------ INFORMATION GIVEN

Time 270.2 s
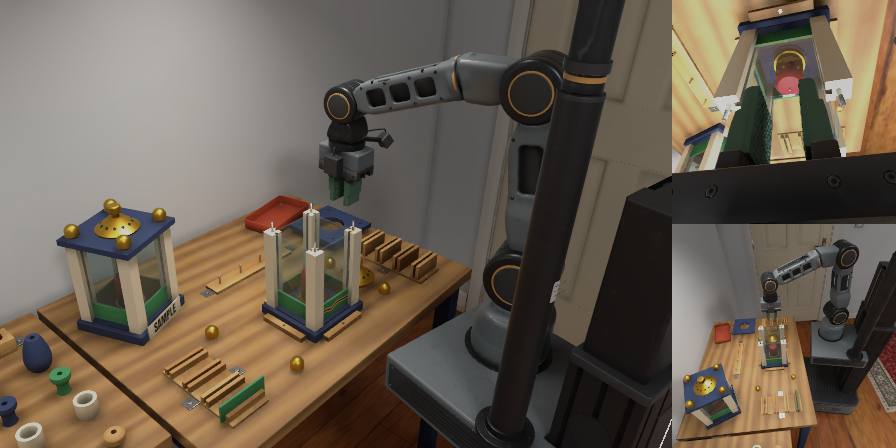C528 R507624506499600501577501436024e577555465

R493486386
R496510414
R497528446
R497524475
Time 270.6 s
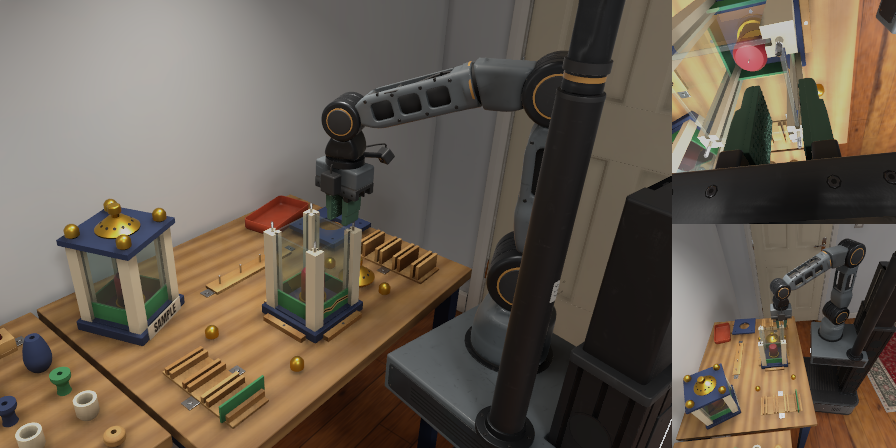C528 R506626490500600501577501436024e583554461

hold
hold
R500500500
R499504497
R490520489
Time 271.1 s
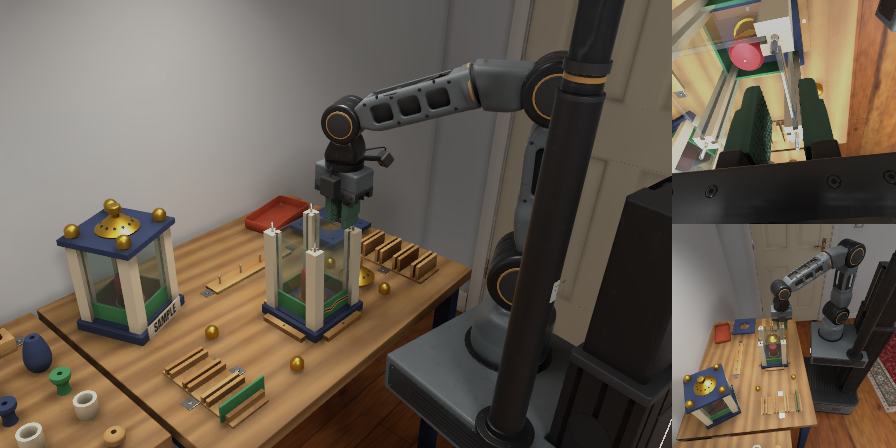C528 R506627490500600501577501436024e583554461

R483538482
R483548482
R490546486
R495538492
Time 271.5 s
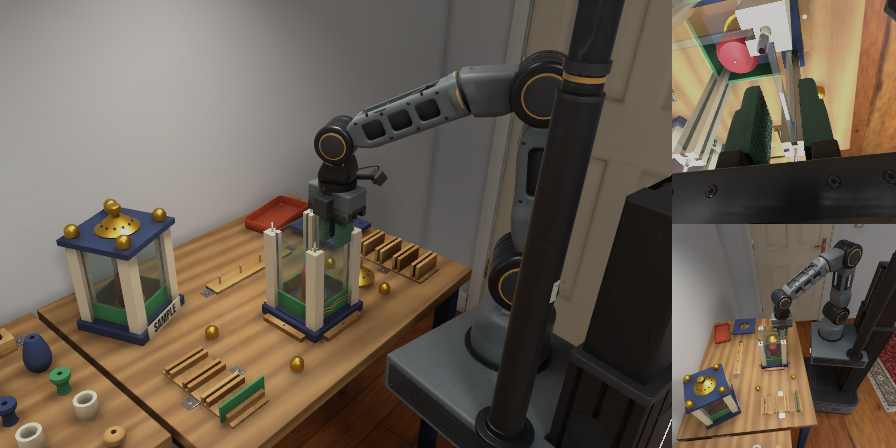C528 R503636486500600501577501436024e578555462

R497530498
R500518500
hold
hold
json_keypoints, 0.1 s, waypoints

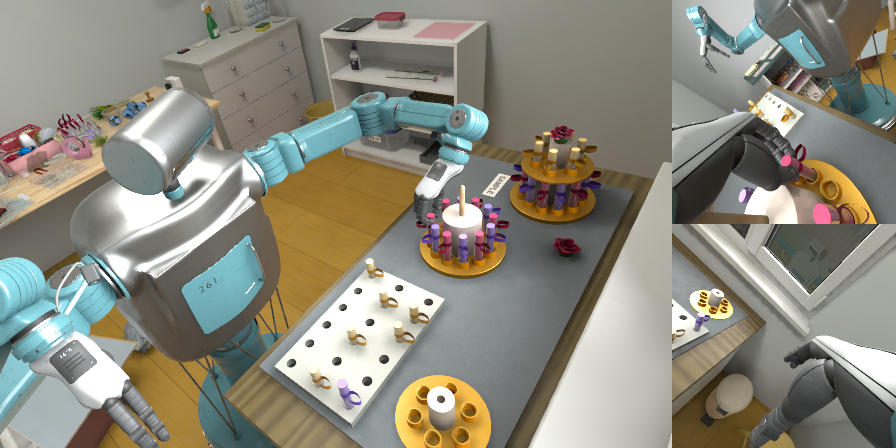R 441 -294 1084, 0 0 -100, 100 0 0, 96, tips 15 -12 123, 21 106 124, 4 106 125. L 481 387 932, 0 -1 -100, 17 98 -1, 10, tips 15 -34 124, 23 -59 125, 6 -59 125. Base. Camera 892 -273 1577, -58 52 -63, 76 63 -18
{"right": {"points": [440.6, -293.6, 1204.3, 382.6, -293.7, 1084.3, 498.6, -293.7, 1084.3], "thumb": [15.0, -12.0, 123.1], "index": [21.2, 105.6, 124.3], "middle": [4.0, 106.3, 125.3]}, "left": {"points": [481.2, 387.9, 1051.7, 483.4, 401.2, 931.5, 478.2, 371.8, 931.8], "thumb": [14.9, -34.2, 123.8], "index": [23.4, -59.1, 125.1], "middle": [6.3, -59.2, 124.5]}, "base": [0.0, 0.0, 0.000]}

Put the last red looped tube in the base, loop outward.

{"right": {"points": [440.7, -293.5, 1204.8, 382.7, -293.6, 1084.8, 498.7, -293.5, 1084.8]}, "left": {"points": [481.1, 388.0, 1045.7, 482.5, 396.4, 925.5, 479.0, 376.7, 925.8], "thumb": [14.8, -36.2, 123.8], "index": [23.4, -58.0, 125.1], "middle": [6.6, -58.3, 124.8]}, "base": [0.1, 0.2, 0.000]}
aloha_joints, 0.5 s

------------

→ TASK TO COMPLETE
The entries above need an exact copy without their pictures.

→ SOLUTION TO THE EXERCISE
Time 270.2 s
C528 R507624506499600501577501436024e577555465

R493486386
R496510414
R497528446
R497524475
Time 270.6 s
C528 R506626490500600501577501436024e583554461

hold
hold
R500500500
R499504497
R490520489
Time 271.1 s
C528 R506627490500600501577501436024e583554461

R483538482
R483548482
R490546486
R495538492
Time 271.5 s
C528 R503636486500600501577501436024e578555462

R497530498
R500518500
hold
hold
json_keypoints, 0.1 s, waypoints

R 441 -294 1084, 0 0 -100, 100 0 0, 96, tips 15 -12 123, 21 106 124, 4 106 125. L 481 387 932, 0 -1 -100, 17 98 -1, 10, tips 15 -34 124, 23 -59 125, 6 -59 125. Base. Camera 892 -273 1577, -58 52 -63, 76 63 -18
{"right": {"points": [440.6, -293.6, 1204.3, 382.6, -293.7, 1084.3, 498.6, -293.7, 1084.3], "thumb": [15.0, -12.0, 123.1], "index": [21.2, 105.6, 124.3], "middle": [4.0, 106.3, 125.3]}, "left": {"points": [481.2, 387.9, 1051.7, 483.4, 401.2, 931.5, 478.2, 371.8, 931.8], "thumb": [14.9, -34.2, 123.8], "index": [23.4, -59.1, 125.1], "middle": [6.3, -59.2, 124.5]}, "base": [0.0, 0.0, 0.000]}

Put the last red looped tube in the base, loop outward.

{"right": {"points": [440.7, -293.5, 1204.8, 382.7, -293.6, 1084.8, 498.7, -293.5, 1084.8]}, "left": {"points": [481.1, 388.0, 1045.7, 482.5, 396.4, 925.5, 479.0, 376.7, 925.8], "thumb": [14.8, -36.2, 123.8], "index": [23.4, -58.0, 125.1], "middle": [6.6, -58.3, 124.8]}, "base": [0.1, 0.2, 0.000]}
aloha_joints, 0.5 s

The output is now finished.